First reactions to the Indiana Senate debate
I have avoided reading anything about the debate, since I just want to get my first impressions down. I guess that’s a benefit of having to turn off my electronic devices before entering the debate.
I’m actually more unsure of who I’ll vote for after this debate. I assumed that I would hold my nose and vote for Donnelly against Mourdock. (I probably would have voted for Lugar, again, if he had won the primary. I often disagreed with Lugar, but his methodical, tireless work on nuclear proliferation is simply amazing. Lugar and his staff were very helpful when I was considering the service academies in high school, and his constituent service has always been top-notch.)
I know that none of these candidates are trying very hard to win my vote. But tonight, it often felt like they were trying to alienate me and make me vote against them.
- Security presence was especially heavy. There were lots of uniformed officers around, plus several conspicuous plainclothes security folks around. It was really weird – I know there wasn’t anywhere near that amount of security presence at the Gubernatorial debate in 2008, and I don’t even remember that much security at Obama events in 2008.
- Dennis Ryerson didn’t seem to have any rhyme or reason as to when he gave candidates a chance for short 30-second rebuttals. He seemed to save them for the end, when all of the candidates were all in agreement on the answer to the question. When all 3 candidates agree on something, there probably isn’t much need for rebuttal.

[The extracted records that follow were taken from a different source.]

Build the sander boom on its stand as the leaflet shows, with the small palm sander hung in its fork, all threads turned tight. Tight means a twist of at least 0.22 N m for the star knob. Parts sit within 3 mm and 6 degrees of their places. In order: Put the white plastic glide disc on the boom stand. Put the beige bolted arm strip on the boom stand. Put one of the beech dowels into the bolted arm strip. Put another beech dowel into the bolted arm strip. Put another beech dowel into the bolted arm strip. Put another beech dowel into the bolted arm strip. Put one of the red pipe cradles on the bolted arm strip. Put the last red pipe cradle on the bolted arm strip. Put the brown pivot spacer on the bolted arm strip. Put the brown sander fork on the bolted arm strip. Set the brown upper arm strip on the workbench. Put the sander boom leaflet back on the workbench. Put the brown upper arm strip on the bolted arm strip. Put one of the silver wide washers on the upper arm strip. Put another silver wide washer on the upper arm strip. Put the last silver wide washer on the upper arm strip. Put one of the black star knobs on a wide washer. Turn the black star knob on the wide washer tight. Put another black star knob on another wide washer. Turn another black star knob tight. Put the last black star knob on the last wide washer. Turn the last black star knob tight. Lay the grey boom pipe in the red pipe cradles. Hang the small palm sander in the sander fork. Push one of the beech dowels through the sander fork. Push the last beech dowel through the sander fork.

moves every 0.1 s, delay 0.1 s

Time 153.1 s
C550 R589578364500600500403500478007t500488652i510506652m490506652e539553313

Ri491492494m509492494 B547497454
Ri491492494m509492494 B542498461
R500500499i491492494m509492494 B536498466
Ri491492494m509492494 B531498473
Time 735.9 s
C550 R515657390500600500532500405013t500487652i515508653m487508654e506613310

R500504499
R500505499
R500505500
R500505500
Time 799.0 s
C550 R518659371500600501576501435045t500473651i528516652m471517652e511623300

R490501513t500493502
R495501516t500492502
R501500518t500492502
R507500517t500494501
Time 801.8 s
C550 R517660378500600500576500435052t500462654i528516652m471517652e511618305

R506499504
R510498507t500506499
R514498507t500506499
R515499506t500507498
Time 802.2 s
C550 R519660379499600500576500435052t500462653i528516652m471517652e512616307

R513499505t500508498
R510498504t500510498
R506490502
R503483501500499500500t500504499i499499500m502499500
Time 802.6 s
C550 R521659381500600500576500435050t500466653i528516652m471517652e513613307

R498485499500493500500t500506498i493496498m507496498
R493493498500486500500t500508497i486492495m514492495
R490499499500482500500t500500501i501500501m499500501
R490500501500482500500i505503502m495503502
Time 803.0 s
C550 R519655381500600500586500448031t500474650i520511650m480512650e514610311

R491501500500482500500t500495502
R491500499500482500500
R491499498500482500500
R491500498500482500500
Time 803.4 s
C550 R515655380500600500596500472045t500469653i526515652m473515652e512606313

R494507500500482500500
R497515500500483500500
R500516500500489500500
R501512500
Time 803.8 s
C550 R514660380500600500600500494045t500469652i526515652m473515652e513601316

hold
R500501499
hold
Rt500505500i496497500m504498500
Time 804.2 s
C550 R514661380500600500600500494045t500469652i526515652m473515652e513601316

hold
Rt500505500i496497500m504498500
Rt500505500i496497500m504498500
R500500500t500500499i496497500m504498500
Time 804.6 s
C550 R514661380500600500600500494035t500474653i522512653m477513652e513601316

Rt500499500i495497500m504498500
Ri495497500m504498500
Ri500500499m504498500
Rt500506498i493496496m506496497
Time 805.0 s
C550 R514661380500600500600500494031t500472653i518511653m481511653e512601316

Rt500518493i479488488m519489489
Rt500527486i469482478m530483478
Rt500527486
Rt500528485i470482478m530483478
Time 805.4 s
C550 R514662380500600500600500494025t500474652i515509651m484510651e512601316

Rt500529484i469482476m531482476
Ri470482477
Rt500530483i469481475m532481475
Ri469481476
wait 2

- The Debate Commission chose a few interesting questions. And then some really horrible, predictable, and pointless questions. I don’t mind letting the candidates pick their own topics with the “Lincoln-Douglas” section, but in practice it’s just shortened stump speeches and more talking points.
- The sound and mics were terrible. I don’t know how it came across on TV or the stream, but there was lots of crackle & hiss, and you could frequently hear the candidates inhale. At the beginning of the debate, the mics were so sensitive, we could hear some of the producer chatter coming over Ryerson’s earpiece.
- About 25-30% of the seats in the auditorium were empty. I don’t know if it was the heavy-handedness of the Debate Commission’s warnings, or IU Southeast’s lack of publicity, or if many people just stayed away because they bought into the hysteria that Union Thugs™ might be in attendance. Our row was only about half-full, and the row behind us was mostly empty.
- Speaking of Union Thugs™, there wasn’t even a hint of disruption during the event, except for when one of the ushers came over and told the (apparently Libertarian) guy a couple rows in front of us to stop taking pictures with his camera. After the debate, the Union folks in Chrysler gear all cheered, “Go, Joe!” But that was about it.
- Andy Horning really needs to write some new material. While he got in a few laugh lines, he didn’t actually mention any current issues – or really any political developments since 1936 – in his answers, and it was pretty much word-for-word from his shtick from previous elections.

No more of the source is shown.